She was so young and at first, and I actually, I didn't read the synopsis. So I kept trying to see, okay, is this like little Ruth and Boaz? Like, is she going to be saved? Is she going to be saved from this? And then she wasn't saved. I mean, later she was, but you know what, at the very first part,
But yeah, she has such... She's kind of whiny and childish, of course. But then she has, it seems like, a good moral character. And then all of a sudden, just...
I mean, I saw the foreshadowing, of course. I can't remember his name by the one man in the house, her parents' old house. Like this, this is no good. And then I saw, oh, this man is not good. You know, it took, it took me a second to realize he's not a good guy. Yeah.
So, yeah. And you have grown up in a culture that is much more savvy about these things. I mean, she was so sheltered and overprotected. I don't know. Anybody else have some ideas about Ruth that they got the first impressions? I'll go. My first impressions of her were that she was so incredibly sweet. And she knew she was beautiful, but she was humble about it.
And what appealed to me most was her love of nature. She noticed so many things about nature. She loved beauty. Yes. To piggyback on that, I also noticed she was very meek and there was something really winsome about her character, which I think Mr. Bellingham saw in her. And we almost it was you were kind of rooting for this, except for there were, you know, little like warnings along the way.
But there was something so winsome about her character that you just kind of fall in love with, although it's immature at first. Yeah. Why do you think she didn't get those warnings? I thought she was so lonely. And perhaps I think in one of the parts that said that the there were only two people had spoken like nice things to her and Mr. Bellingham was one of them. Right. So he seemed a safe place.
Did you have any characters in the book that were your favorites and why? Definitely Sally. She's just so funny. And the things she says, I was like, I just loved her every time. She talks about her taking the extra money they wanted to give her and like putting it in an account and like getting the extra legal things. And just like in the end of it was like, if a woman wants something, she'll find a way to do it. It's just really funny note. So yeah.

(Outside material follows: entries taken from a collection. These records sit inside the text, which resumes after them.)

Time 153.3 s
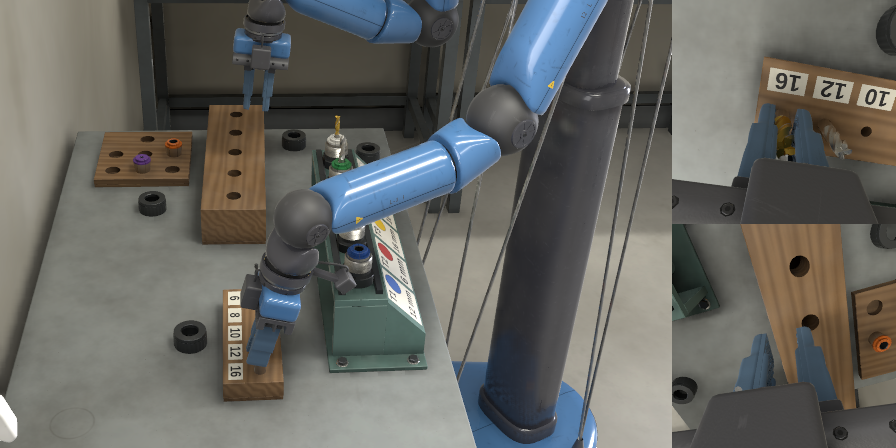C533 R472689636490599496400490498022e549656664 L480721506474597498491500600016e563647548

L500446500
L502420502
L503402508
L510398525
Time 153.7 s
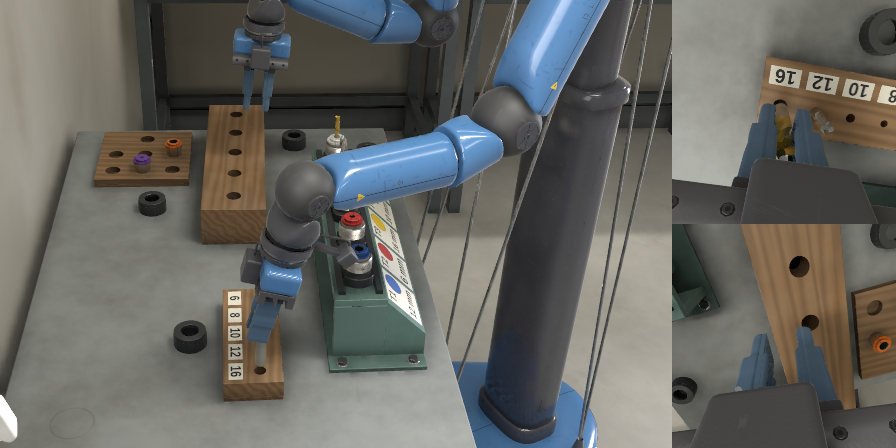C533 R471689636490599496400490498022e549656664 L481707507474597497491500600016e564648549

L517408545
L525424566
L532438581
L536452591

My husband didn't think it was as funny as I did when I told him about it. I just think that all of us really enjoyed this novel. Like last year we had a lot of hard time jumping in. My favorite character was Mr. Benson. I just loved him from the beginning to the end. I thought he really was the most Christ-like character. And
Yeah. Just always considering other people and what was good for them above himself. Well, I think definitely Mr. Benson also, but I have to put a plug in for Jemima because even though, well, I think the one I know she's not the one I related to most. I just, I appreciated that
Well, at first I recognized that her dad just steered her all wrong. But then she...
Took responsibility for it. Like she didn't blame and, and stuff. She, she tried to come back and make right what she had made wrong. And I, I just really honored that. So, so Mr. Benson is definitely my favorite also, but I had to just give a little plug for Jemima. Yeah. Well, and you know, it's so interesting when she said like kind of comes to the realization that Ruth is not who she thought she was and always had looked up to. Yeah.

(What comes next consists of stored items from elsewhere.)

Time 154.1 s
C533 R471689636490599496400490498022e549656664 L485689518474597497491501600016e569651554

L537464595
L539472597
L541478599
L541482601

what it moved in her was pity instead of disdain. Like she had been disdaining her before that, but it was seeing her for who she really was that caused her to pity. And I thought that was good. Anybody else want to comment? Miss Benson was my favorite. There was something about her that reminded me of Betsy Trotwood. She does. That book. Yeah. From David Copperfield. Yeah. Yeah.
Well, that whole household. Oh, yeah. I mean, it made me feel like the justice of God all through that book because Ruth was so trusting, gullible, naive and really had never been instructed. So how would she know any different? She didn't know the ways of the world or anything.
But just that she was rescued by an amazing person, put in an amazing household. And it just seemed like the grace of God throughout the whole thing to me. So what was Mrs. Gaskell? What was the social evil of that century that she was confronting in this novel? Wasn't it the double standard of like,
Mr. Bellingham was able to father an illegitimate child and be just fine. And in fact, uh,
you know, exceed his career and continue to make money. And Ruth couldn't even find a job after it was all let out. And her son, I mean, I was kind of afraid for his life a little bit, how sickly he became. And after, you know, his mother told him the news about, you know, his real parentage and everything and how he
possibly how nervous he was for her and him, like hearing things on the streets and all of that. Um, but yeah, just that double standard. And she Gaskell was, I think really hitting home. Like, Hey, there can be redept. Like Mr. Benson had said several times, you know, there can be redemption in these stories and that's what Christ asked us to do. Um,
Yeah. And, and just a side note, we've also taken it, and I'm sure a lot of people have seen this, but taking it to the other extreme where it's like now illegitimate children are fine and it's good and it's okay. And we should have like some sort of neutral middle. Except still today, the, the, the fathers are pretty much free as birds. They can go do what they want.
And it's just that the women are saying, well, I'll abandon my responsibility to, you know, well, and really that the social stigma was not just on her, but for her child who had no culpability in it. Yeah.
At all. I think that was what made me the most infuriated, the whole book, you know, just that was never something that could go away. And actually was something, I don't know if this is jumping ahead to what you want to get into, but it really bothered me. Even these people who saw that she is redeemed and she has found forgiveness and even understanding to some degree how, I mean, I don't hold her.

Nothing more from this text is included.